Monde
Des frappes israéliennes secouent l’est et le sud du Liban, le Hezbollah dénonce une impasse politique


Alors qu’une nouvelle prolongation de la trêve a été annoncée après des pourparlers à Washington, l’armée israélienne a de nouveau visé des localités libanaises ce dimanche, suscitant la colère du Hezbollah qui rejette tout compromis sur son désarmement.
Dimanche, l’aviation israélienne a mené des raids dans l’est et le sud du Liban, selon les informations relayées par l’agence de presse officielle libanaise. Dans l’est du pays, deux frappes ont ciblé la localité de Sohmor, située dans l’ouest de la région de la Békaa. Dans le sud, plusieurs secteurs des régions de Nabatiyé et de Tyr ont également été touchés par de nouvelles séries de bombardements. Ces opérations interviennent alors que les États-Unis avaient annoncé vendredi, à l’issue d’une deuxième journée de discussions entre Israël et le Liban à Washington, la prolongation d’un cessez-le-feu entré en vigueur le 17 avril et qui devait expirer ce dimanche.
Le Hezbollah, de son côté, continue de revendiquer des attaques contre les forces israéliennes, tant sur le territoire libanais que dans le nord d’Israël, présentant ces actions comme des représailles à des violations répétées de la trêve par l’État hébreu. Samedi, le mouvement pro-iranien a affirmé avoir visé une installation militaire dans le nord d’Israël, après avoir annoncé plusieurs opérations contre les troupes israéliennes déployées dans une zone occupée du sud du Liban.
Le parti chiite rejette catégoriquement les négociations directes entre le Liban et Israël, une première depuis des décennies entre deux pays sans relations diplomatiques. Ces pourparlers portent notamment sur la question épineuse du désarmement du Hezbollah, que le groupe refuse avec fermeté. Un député du mouvement, Hussein Hajj Hassan, a estimé dimanche que ces discussions n’avaient pas abouti à un cessez-le-feu et qu’elles avaient plongé les autorités libanaises dans une impasse.

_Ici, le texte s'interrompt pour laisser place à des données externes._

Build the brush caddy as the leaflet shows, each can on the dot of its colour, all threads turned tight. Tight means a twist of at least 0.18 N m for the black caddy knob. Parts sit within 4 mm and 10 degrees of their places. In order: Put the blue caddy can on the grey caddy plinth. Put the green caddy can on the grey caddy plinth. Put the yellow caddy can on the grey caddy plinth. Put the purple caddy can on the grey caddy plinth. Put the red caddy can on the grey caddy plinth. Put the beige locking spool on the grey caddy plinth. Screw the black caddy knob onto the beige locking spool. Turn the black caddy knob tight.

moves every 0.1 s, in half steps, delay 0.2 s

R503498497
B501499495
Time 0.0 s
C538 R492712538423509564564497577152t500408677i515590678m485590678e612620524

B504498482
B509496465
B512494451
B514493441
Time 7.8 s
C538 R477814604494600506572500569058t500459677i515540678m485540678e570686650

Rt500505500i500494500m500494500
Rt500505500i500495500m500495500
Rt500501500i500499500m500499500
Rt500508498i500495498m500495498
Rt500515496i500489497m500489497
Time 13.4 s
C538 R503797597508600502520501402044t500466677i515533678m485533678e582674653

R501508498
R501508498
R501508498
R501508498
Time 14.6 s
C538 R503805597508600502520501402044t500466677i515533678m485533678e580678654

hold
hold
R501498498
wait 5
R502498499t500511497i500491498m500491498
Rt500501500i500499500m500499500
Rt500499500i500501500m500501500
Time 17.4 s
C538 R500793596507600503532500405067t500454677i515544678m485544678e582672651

Selon lui, le pouvoir libanais s’engage dans une voie dangereuse, incapable de satisfaire les exigences israéliennes, en particulier sur le désarmement de sa milice. Samedi, le Hezbollah avait déjà qualifié la proposition d’instaurer un mécanisme sécuritaire supervisé par les États-Unis de concession gratuite offerte à l’ennemi.
Le Liban a été entraîné dans une guerre régionale avec l’Iran le 2 mars, lorsque le Hezbollah a lancé une attaque contre Israël en riposte à la mort du guide suprême iranien Ali Khamenei. Depuis le début de ce conflit, près de 3 000 personnes ont perdu la vie et plus d’un million de Libanais ont été déplacés, selon les chiffres officiels. Le bilan des frappes israéliennes au Liban depuis l’entrée en vigueur de la trêve dépasse désormais les 400 morts, d’après un décompte basé sur des données officielles.